Fino ad oggi, al di fuori del mondo militare, molte sono le limitazione che rallentano le possibilità di stimolare il cervello per trattare malattie e controllare i processi di informazioni che passano per i circuiti dell'encefalo. La DBS, ad esempio, ossia la stimolazione profonda del cervello, viene utilizzata per limitare i problemi creati dal Parkinson, ma richiede un intervento chirurgico per impiantare elettrodi e batterie nel paziente. La TMS invece, che è utilizzata su chi, con problemi di depressione o allucinazioni, non reagisce alle medicine, non richiede interventi chirurgici, ma necessita di una stimolazione su una piccola area del cervello, circa un centimetro per lato, e da lì non si deve uscire per ottenere gli effetti e, oltretutto, non riesce a stimolare i circuiti profondi del cervello dove risiedono molti circuiti importanti per il problema (tant'è che alcuni ricercatori la considerano niente più che un placebo).

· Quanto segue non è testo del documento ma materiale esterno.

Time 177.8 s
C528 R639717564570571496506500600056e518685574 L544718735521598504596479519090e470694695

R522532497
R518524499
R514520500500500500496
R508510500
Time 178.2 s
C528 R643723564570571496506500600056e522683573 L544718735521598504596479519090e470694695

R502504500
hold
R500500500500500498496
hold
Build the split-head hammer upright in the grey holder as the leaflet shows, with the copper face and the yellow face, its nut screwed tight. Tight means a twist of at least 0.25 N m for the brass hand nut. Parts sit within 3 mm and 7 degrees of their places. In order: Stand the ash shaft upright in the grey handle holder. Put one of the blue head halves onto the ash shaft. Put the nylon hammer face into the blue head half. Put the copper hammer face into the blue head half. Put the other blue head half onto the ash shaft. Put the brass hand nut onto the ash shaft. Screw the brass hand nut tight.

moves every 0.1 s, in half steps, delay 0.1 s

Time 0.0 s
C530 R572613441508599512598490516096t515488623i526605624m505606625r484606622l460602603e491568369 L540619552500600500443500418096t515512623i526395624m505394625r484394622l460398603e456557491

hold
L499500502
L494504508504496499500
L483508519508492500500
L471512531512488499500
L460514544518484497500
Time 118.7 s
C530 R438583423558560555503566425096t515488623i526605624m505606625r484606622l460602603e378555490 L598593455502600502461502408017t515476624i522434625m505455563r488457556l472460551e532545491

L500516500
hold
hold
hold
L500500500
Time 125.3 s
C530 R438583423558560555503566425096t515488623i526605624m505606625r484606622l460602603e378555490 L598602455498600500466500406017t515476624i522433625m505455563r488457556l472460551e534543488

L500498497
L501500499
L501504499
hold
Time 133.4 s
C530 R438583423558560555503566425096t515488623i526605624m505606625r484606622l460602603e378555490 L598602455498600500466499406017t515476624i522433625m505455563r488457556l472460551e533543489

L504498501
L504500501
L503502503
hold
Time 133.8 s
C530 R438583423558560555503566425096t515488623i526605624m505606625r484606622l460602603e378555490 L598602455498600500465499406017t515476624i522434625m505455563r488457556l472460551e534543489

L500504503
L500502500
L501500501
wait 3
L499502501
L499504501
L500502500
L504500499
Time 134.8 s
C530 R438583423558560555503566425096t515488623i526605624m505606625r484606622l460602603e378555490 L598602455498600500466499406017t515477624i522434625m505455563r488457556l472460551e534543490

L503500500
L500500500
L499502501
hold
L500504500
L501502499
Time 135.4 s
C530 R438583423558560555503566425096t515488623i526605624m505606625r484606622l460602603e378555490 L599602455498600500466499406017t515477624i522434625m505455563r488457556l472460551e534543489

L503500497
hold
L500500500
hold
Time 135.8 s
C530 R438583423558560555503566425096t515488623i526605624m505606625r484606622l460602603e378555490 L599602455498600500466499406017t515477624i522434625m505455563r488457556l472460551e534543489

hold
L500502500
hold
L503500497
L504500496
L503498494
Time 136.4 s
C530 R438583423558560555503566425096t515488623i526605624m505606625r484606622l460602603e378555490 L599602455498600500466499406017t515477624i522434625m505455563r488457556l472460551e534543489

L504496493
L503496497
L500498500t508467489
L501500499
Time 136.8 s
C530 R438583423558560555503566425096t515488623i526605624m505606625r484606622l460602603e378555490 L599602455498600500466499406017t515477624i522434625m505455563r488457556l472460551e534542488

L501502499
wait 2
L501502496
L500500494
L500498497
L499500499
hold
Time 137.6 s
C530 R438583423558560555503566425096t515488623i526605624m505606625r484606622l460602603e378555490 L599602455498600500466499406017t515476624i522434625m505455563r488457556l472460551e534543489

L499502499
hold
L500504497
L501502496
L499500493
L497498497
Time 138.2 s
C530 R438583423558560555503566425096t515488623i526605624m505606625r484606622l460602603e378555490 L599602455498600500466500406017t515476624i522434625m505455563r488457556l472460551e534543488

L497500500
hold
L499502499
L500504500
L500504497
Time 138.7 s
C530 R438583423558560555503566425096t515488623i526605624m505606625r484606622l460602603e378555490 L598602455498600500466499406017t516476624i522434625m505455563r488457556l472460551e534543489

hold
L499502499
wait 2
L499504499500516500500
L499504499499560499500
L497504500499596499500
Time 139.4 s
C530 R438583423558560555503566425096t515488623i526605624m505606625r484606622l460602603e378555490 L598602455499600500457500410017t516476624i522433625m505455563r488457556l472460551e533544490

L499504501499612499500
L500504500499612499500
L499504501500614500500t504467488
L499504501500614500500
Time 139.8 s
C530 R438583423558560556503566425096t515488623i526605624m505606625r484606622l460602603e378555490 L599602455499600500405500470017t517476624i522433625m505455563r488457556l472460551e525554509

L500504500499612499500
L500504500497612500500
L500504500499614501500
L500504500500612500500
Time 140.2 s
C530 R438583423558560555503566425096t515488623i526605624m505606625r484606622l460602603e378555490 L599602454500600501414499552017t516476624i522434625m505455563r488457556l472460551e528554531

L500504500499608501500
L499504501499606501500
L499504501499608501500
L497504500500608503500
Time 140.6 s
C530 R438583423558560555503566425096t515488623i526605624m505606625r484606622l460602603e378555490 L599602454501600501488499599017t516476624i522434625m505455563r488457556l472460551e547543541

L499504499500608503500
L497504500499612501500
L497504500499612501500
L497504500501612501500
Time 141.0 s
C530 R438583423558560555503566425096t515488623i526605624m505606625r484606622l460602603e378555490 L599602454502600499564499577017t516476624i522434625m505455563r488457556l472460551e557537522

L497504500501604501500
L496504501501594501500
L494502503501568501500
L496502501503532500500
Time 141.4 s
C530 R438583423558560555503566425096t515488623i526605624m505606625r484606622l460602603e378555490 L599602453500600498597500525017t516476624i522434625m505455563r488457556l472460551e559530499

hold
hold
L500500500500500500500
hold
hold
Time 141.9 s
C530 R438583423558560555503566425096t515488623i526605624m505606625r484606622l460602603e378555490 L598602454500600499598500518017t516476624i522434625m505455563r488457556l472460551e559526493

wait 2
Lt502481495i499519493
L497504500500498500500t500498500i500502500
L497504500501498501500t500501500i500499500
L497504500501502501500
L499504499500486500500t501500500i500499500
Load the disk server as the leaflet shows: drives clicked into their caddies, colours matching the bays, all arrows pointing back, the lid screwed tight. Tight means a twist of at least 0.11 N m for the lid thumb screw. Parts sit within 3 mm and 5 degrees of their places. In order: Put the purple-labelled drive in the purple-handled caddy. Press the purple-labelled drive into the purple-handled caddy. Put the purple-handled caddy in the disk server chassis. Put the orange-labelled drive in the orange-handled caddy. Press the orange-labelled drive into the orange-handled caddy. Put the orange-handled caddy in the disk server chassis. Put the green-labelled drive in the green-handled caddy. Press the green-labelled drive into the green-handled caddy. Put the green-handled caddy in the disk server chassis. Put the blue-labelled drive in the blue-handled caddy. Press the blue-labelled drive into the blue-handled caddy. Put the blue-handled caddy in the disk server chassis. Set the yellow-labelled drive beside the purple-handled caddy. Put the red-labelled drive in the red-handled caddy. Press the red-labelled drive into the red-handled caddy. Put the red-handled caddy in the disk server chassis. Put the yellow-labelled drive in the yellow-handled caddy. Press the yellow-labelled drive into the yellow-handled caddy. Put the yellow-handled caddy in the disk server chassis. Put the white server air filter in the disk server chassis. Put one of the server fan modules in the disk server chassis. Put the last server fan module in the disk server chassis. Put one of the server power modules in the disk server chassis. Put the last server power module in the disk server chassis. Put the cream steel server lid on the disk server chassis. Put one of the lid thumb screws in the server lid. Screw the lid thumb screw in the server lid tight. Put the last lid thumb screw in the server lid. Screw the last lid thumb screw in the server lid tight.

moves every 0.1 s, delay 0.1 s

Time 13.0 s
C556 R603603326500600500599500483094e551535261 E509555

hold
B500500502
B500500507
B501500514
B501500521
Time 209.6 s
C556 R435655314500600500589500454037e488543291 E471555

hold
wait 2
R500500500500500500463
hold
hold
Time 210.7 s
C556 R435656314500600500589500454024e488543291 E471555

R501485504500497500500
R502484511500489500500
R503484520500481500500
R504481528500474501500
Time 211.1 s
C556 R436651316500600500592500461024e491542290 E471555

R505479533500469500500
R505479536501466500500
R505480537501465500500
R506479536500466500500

"Al fine di oltrepassare queste limitazioni, abbiamo messo a punto un nuovo sistema tecnologico che invia ultrasuoni al cervello che stimolano i suoi circuiti senza interventi chirurgici. Inoltre il sistema ha una capacità che è almeno 5 volte superiore come qualità di intervento rispetto alla TMS", spiega William Tyler, della School of Life Sciences all'Arizona State University e che lavora per la Darpa. I risultati di tali ricerche sono ormai così avanzati che la Darpa vuole applicarli ai militari americani impegnati in azioni di guerra.

L'idea è di inserire in un casco tutti gli strumenti necessari per stimolare il cervello del combattente a seconda delle esigenze. I prototipi di tali caschi sono già sul tavolo della Darpa. Essi presentano una miniaturizzazione del sistema di trasmissione degli ultrasuoni e mostrano la possibilità di colpire i centri nervosi del cervello del militare senza che questi debba rimanere immobile. "Con questo elmetto, il soldato potrà ricevere informazioni di qualunque genere, sarà protetto come nessun altro elmetto ha fatto finora, ma soprattutto potrà essere stimolato in modo neurologico affinché i suoi centri nervosi rimangano in allerta per tutto il tempo necessario di un'azione di guerra senza momenti di riposo, potrà riceve stimoli per avere un comportamento da "uomo senza paura" e se l'azione di guerra lo porterà ad avere stati d'ansia pericolosi, questi potranno essere cancellati. E in caso venga ferito, gli si potrà limitare il dolore.